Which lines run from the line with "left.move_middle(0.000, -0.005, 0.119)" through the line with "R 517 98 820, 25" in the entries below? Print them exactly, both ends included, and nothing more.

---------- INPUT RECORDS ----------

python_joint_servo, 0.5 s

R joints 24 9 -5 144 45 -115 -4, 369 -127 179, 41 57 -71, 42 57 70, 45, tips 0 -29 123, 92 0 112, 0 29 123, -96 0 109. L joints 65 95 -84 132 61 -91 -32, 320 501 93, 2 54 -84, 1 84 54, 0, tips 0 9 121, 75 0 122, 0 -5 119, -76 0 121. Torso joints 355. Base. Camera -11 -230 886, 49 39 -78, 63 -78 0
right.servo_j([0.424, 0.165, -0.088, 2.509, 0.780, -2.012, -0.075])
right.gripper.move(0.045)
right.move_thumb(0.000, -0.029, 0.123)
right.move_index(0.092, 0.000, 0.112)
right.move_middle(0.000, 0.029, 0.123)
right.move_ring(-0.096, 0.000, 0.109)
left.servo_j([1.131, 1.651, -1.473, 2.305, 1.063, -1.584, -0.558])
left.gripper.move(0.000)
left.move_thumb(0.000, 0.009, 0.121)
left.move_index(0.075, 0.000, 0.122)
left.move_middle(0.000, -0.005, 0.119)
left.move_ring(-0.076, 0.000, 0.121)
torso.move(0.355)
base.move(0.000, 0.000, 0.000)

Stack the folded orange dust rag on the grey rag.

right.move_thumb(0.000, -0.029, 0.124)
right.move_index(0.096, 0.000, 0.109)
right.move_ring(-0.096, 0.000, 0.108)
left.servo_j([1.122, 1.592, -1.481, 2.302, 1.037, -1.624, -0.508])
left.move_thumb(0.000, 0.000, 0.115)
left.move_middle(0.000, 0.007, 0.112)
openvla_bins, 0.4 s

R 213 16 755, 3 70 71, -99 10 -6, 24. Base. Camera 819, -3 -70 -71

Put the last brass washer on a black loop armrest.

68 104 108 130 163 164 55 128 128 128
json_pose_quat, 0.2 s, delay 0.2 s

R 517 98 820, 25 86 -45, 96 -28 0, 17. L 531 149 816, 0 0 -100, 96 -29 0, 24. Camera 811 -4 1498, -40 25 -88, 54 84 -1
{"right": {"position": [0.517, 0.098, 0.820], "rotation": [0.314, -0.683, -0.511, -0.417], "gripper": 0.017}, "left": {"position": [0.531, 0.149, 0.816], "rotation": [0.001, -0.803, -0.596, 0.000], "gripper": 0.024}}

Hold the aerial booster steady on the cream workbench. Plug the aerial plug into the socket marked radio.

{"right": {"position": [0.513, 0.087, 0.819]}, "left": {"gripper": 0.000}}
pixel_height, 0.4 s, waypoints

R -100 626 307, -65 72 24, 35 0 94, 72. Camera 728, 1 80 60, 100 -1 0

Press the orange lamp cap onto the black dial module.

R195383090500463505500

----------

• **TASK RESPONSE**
left.move_middle(0.000, -0.005, 0.119)
left.move_ring(-0.076, 0.000, 0.121)
torso.move(0.355)
base.move(0.000, 0.000, 0.000)

Stack the folded orange dust rag on the grey rag.

right.move_thumb(0.000, -0.029, 0.124)
right.move_index(0.096, 0.000, 0.109)
right.move_ring(-0.096, 0.000, 0.108)
left.servo_j([1.122, 1.592, -1.481, 2.302, 1.037, -1.624, -0.508])
left.move_thumb(0.000, 0.000, 0.115)
left.move_middle(0.000, 0.007, 0.112)
openvla_bins, 0.4 s

R 213 16 755, 3 70 71, -99 10 -6, 24. Base. Camera 819, -3 -70 -71

Put the last brass washer on a black loop armrest.

68 104 108 130 163 164 55 128 128 128
json_pose_quat, 0.2 s, delay 0.2 s

R 517 98 820, 25 86 -45, 96 -28 0, 17. L 531 149 816, 0 0 -100, 96 -29 0, 24. Camera 811 -4 1498, -40 25 -88, 54 84 -1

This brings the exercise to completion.